On 13.06.2016 18:59, L. Mihalkovic via swift-evolution wrote:
I don’t dispute that we *could* live without “where” - that is not
the point. We could also live without classes or generics or any
of a variety of other features - but why should we when we don’t
have to?
The corollary question every parent has to deal with is to learn to make
a sacrifice now for a better outcome tomorrow. Maybe this is another way
to look at this question?


Yes, if you know *for sure* it it will be "better outcome" tomorrow. I.e. we even don't have any thoughts about what LINQ for Swift can look like, and when we'll only start to discuss this(4.x? 5.x? 6.x?), but we definitely needs to remove handful feature now and then keep the hope it will return in more powerful way. Probably we need to be very close to situation when 'where' in 'for-in' loop prevents introduction of LINQ-like feature to remote this 'where'? (probably with for-in loop together).

Again, we have sugar of `for-in` to be able to iterate sequences&collections in handy way, we need it only for this purpose. We have 'where' feature in 'for-in' to be able to filter the iterating sequence. Filtering is essential operation for sequences/collections (.filter is one of main 3 operations : filter/map/reduce). As we have a special sugar to iterate sequences I find it very logical to have in it a sugar to filter iterated sequences.
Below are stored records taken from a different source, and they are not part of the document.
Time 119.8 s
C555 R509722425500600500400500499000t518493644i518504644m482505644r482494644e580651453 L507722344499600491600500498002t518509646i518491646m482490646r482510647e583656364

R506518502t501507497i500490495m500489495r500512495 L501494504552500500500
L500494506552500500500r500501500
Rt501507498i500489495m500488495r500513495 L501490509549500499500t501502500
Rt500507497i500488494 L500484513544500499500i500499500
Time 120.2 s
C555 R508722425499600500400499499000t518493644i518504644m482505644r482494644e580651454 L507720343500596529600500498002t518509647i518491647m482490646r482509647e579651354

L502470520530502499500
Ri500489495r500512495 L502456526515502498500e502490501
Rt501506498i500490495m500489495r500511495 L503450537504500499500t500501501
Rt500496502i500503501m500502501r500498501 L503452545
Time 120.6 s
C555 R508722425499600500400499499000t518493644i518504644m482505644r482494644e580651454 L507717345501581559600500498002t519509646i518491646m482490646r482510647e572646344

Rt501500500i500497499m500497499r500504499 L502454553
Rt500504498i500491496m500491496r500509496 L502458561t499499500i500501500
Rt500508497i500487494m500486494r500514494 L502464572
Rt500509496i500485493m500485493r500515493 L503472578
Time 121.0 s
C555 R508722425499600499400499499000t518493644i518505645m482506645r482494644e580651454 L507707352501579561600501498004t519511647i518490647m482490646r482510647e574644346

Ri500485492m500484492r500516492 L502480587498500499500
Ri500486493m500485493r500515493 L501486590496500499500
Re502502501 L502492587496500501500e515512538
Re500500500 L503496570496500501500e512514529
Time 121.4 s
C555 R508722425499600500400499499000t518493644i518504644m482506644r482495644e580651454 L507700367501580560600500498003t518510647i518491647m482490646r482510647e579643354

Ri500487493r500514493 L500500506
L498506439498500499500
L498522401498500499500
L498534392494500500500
Force people to use guard-continue instead of 'where' for me is equal to force to use 'while' loop to iterate sequences instead of `for-in` loop.

Also, as was mentioned, in some situations you want to apply logically 'main' filter in 'where' clause and then use guard-continue for additional filters/checks in body.

And 'where' in for-in loops does exist now in Swift. IMO you need really strong arguments to remove it. I've read all the messages of Xiaodi and Erica(and others), and I didn't find any argument that clearly shows that 'where' is a bad thing and must be removed, I saw your opinions or your view of Swift future or your understanding of Swift goals or your understanding of core-team thoughts or your preferable style for coding etc.

If it is not clear if 'where' has 'continue if fails' behavior - IMO we need to *rename* it. It is just not logically to remove the feature if keyword is not clear enough(*for some beginners who see it the first time) - make the keyword clear, then you have no main argument to remove the _feature_.